Suddenly, the rest of the world fades into irrelevance. “Did you say Mikayla?”

Arkady nods, his face grim. He pulls out another photograph, this one older, grainier. Two teenage girls standing in front of a house—the same house where my mother was hiding. “This was hard to find. Someone worked real hard to bury it.”

I study the photo. Two girls, maybe fourteen and sixteen. Sisters, clearly. Same dark hair, same sharp features. The younger one...

“That’s her,” I say, pointing at the younger girl. “That’s our Mikayla. Mikayla Santos.”

But Arkady shakes his head. “According to all the records I found, including the original birth certificate I managed to get my hands on, that isn’t Mikayla. That’s Mila.” He taps the older sister’s picture. “That is Mikayla Vladislav.”

The office goes silent. I can hear my own heartbeat, loud and fast.

“She took her sister’s name,” Taras infers slowly. “Why would she do that?”

I have a better question. “Where’s the real Mikayla?” I ask, though I already suspect the answer.

Arkady shakes his head. “No one knows. She disappeared. No death certificate, no missing person report, nothing. She just vanished.”

“When?”

The pause before he answers tells me everything. “Around the same time we buried your mother and uncle.”

The pieces click into place with sickening clarity. The woman I’ve trusted for eight years, the woman who’s been by my side through everything, isn’t who she claimed to be. She’s been lying since the day we met.

My hands curl into fists. All this time. All these years. Mikayla—Mila—I don’t even fucking know—has been playing a game I didn’t even know we were in.

“She knew my mother was alive,” I say. “She’s known this whole time.”

“It’s worse than that,” Arkady says. “If she’s been in contact with your mother, if they’ve been planning this together...”

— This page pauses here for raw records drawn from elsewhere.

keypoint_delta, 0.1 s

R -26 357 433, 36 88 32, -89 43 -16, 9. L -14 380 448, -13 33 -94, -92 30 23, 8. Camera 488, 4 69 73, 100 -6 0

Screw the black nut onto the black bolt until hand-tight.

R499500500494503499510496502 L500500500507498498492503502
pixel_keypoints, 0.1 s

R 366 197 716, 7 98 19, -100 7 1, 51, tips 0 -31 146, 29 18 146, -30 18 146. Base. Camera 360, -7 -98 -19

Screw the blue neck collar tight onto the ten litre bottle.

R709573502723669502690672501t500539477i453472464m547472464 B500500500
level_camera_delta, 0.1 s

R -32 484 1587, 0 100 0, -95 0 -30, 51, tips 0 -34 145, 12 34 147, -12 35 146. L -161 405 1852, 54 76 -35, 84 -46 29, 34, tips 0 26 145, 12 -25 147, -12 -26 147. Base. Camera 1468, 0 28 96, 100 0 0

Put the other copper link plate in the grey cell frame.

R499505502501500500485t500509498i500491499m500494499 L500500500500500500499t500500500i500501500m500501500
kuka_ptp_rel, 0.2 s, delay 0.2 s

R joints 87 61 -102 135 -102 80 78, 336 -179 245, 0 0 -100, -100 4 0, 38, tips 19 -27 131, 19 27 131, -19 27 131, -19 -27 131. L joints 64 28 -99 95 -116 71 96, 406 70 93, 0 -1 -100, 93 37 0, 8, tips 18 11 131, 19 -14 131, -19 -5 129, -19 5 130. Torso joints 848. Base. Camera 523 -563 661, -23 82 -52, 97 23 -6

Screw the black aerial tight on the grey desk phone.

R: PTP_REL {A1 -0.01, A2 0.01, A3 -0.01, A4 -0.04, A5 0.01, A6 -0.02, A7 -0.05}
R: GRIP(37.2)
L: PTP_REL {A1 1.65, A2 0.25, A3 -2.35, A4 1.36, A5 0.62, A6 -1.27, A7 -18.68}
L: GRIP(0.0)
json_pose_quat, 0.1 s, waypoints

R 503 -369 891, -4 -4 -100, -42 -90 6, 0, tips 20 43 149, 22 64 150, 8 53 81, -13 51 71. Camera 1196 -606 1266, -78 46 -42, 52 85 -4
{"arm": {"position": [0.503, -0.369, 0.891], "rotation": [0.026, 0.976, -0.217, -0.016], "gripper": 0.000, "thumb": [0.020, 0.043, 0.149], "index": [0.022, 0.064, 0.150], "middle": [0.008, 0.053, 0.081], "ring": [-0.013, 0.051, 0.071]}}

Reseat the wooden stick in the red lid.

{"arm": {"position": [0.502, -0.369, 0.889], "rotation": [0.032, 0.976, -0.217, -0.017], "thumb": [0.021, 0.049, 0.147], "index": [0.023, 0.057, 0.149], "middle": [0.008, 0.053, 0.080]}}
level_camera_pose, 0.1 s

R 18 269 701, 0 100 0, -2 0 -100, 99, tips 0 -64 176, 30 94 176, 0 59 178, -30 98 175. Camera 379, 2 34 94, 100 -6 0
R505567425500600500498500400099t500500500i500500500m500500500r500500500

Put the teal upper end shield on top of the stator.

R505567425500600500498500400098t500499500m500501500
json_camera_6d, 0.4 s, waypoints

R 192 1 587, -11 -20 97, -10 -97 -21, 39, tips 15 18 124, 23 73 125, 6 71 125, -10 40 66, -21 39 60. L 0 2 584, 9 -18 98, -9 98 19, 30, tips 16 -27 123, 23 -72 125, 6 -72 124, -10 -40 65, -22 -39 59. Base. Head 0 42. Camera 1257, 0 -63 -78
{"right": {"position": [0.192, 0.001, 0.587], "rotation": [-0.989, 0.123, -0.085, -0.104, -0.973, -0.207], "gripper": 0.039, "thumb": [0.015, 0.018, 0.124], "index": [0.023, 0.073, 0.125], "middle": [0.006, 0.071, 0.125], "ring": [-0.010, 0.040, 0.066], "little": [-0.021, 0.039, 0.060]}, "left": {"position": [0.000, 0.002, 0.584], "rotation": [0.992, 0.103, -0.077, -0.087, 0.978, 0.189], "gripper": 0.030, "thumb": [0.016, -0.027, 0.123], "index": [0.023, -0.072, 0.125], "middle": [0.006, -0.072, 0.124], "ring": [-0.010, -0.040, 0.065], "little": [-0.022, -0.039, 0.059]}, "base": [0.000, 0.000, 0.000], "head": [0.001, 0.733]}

“Then everything she’s done has been part of the plan. From the very fucking start.” I think about all the times Mikayla had access to sensitive information. All the operations she knew about. All the secrets I trusted her with.

“Stef,” Taras says carefully, “we need to be smart about this. If she realizes we know—”

“She’s in the basement,” I say. “She can’t realize anything. We just need to make her talk.”

“She won’t,” Taras warns. “You’ve tried. I’ve tried. She’s not giving up anything.”

“Then we need to try harder.” I grab my keys and my phone and stand up. “Time to pay Mila one more visit.”